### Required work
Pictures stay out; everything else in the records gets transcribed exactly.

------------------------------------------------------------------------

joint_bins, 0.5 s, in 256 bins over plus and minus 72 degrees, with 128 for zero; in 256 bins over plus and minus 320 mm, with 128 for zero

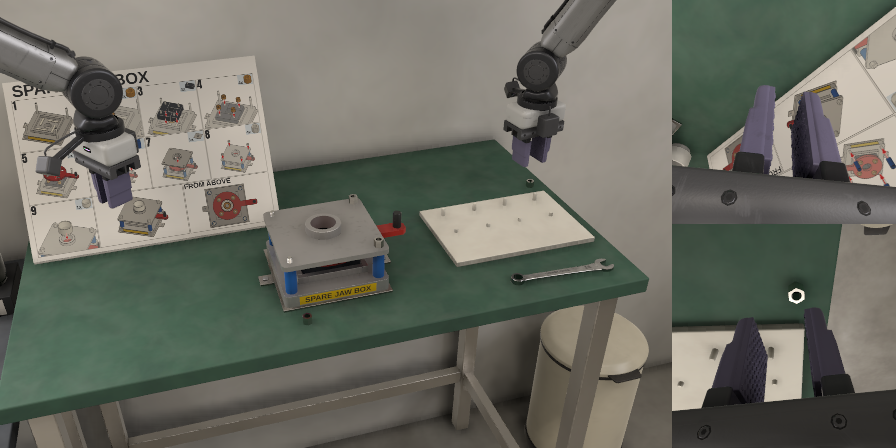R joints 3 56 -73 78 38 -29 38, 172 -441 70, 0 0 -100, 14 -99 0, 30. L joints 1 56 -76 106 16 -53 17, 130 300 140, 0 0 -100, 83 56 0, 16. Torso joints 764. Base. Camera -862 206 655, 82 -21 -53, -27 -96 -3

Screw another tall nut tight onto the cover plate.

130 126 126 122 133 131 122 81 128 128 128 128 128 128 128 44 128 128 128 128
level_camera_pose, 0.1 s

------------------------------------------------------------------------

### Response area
joint_bins, 0.5 s, in 256 bins over plus and minus 72 degrees, with 128 for zero; in 256 bins over plus and minus 320 mm, with 128 for zero

R joints 3 56 -73 78 38 -29 38, 172 -441 70, 0 0 -100, 14 -99 0, 30. L joints 1 56 -76 106 16 -53 17, 130 300 140, 0 0 -100, 83 56 0, 16. Torso joints 764. Base. Camera -862 206 655, 82 -21 -53, -27 -96 -3

Screw another tall nut tight onto the cover plate.

130 126 126 122 133 131 122 81 128 128 128 128 128 128 128 44 128 128 128 128
level_camera_pose, 0.1 s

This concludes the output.